If the sampling frequency goes to infinity, we know from the previous section that \(RV^{*}_n\) consistently estimates \(\sigma ^2_n\) and, thus, the realized volatility based on the observed price process is a biased estimator of the actual volatility with bias term \(2M\eta ^2\). Obviously, for \(M \rightarrow \infty ,\ RV_n\) diverges.

Fig. 14.1

Volatility signature plot for IBM, 2001–2006. Average time between trades: 6.78 s. XFGsignature

This diverging behavior can also be observed empirically in so called volatility signature plots . Figure 14.1 shows the volatility signature for one stock of the IBM incorporation over the period ranging from January 2, 2001 to December 29, 2006. The plot depicts the average annualized realized volatility over the full sample period constructed at different frequencies measured in number of ticks (depicted in log scale). Obviously, the realized volatility is large at the very high frequency, but decays for lower frequencies and stabilizes around a sampling frequency of 300 ticks, which corresponds approximately to a 30 min sampling frequency, given that the average duration between two consecutive trades is around 6.78 s.

Thus, sampling at a lower frequency, such as every 10, 15 or 30 min, seems to alleviate the problem of market microstructure noise and has thus frequently been applied in the literature. This so-called sparse sampling, however, comes at the cost of a less precise estimate of the actual volatility. Alternative methods have been proposed to solve this bias-variance trade-off for the above simple noise assumption as well as for more general noise processes, allowing also for serial dependence in the noise and/or for dependence between the noise and the true price process, which is sometimes referred to as endogenous noise. A natural approach to reduce the market microstructure noise effect is to construct the realized volatility measure based on prefiltered high-frequency returns, using, e.g., an MA(1) model.

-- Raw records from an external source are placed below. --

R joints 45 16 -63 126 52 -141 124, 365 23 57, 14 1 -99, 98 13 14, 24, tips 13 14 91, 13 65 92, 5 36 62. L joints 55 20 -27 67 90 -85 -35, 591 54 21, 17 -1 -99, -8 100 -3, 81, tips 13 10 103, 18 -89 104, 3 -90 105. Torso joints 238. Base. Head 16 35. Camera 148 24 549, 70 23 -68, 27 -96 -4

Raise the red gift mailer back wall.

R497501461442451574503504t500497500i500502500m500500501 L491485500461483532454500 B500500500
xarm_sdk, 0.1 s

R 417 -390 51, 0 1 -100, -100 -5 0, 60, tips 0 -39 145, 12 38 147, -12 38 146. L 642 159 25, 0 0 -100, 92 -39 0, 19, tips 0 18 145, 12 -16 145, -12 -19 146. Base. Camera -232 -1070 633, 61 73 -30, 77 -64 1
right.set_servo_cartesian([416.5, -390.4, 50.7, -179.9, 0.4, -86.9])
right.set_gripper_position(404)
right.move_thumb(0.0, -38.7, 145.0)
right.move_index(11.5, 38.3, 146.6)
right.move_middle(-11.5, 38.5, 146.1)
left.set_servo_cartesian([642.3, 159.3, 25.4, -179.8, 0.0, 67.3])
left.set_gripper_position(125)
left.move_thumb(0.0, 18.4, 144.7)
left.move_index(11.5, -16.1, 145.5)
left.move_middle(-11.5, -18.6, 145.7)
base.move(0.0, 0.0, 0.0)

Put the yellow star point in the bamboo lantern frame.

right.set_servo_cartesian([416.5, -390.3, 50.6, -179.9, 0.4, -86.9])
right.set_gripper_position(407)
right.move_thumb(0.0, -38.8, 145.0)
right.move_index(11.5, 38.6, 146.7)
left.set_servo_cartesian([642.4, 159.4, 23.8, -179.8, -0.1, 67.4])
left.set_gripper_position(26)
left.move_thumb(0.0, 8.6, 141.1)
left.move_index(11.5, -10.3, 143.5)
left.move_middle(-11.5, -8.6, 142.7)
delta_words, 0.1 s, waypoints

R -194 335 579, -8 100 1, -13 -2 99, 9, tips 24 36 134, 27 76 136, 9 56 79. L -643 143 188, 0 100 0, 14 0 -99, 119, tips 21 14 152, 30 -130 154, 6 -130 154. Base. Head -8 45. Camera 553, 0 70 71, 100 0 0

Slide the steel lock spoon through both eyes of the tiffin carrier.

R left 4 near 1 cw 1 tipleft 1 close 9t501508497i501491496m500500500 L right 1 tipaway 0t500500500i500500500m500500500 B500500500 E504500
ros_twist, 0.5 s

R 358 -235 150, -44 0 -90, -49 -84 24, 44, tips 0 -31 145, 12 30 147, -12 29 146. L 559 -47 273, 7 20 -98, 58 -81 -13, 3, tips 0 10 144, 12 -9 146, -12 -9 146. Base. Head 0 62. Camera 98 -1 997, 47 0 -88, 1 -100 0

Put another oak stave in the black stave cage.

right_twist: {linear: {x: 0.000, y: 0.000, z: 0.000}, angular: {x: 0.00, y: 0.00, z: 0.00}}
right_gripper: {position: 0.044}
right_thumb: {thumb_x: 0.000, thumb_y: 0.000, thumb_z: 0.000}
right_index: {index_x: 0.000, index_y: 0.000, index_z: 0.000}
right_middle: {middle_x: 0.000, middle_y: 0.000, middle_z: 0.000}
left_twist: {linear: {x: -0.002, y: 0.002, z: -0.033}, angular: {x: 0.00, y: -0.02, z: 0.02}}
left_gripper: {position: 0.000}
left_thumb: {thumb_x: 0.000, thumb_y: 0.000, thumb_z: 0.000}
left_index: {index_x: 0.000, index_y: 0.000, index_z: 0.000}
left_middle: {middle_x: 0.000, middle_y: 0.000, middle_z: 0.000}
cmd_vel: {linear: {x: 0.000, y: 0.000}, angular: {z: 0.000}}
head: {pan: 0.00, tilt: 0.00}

In the following we briefly present two more elaborate and under specific noise assumptions consistent procedures for estimating actual volatility. Both have been theoretically considered in several papers. The subsampling approach originally suggested by Zhang et al. (2005) builds on the idea of averaging over various realized volatilities constructed from different high-frequency subsamples. For the ease of exposition we focus again on one time period, e.g., one day, and denote the full grid of time points at which the M intradaily prices are observed by \(\mathcal {G}_t = \{t_0, \ldots , t_M\}\). The realized volatility that makes use of all observations in the full grid is denoted by \(RV^{(all)}_n\). Moreover, the grid is partitioned into L nonoverlapping subgrids \(\mathcal {G}^{(l)},\,l \,{=}\, 1, \ldots , L\). A simple way for selecting such a subgrid may be the socalled regular allocation, in which the l-th subgrid is given by \(\mathcal {G}^{(l)} \,{=}\, \{t_{l-1}, t_{l-1+L}, \ldots , t_{l-1+M_lL}\}\) for \(l \,{=}\, 1, \ldots , L\), and \(M_l\) denoting the number of observations in each subgrid. E.g., consider 5-min returns that can be measured at the time points 9:30, 9:35, 9:40, ..., and at the time points 9:31, 9:36, 9:41, ...and so forth. In analogy to the full grid, the realized volatility for subgrid l, denoted by \(RV^{(l)}_n\), is constructed from all data points in subgrid l. Thus, \(RV^{(l)}_n\) is based on sparsely sampled data.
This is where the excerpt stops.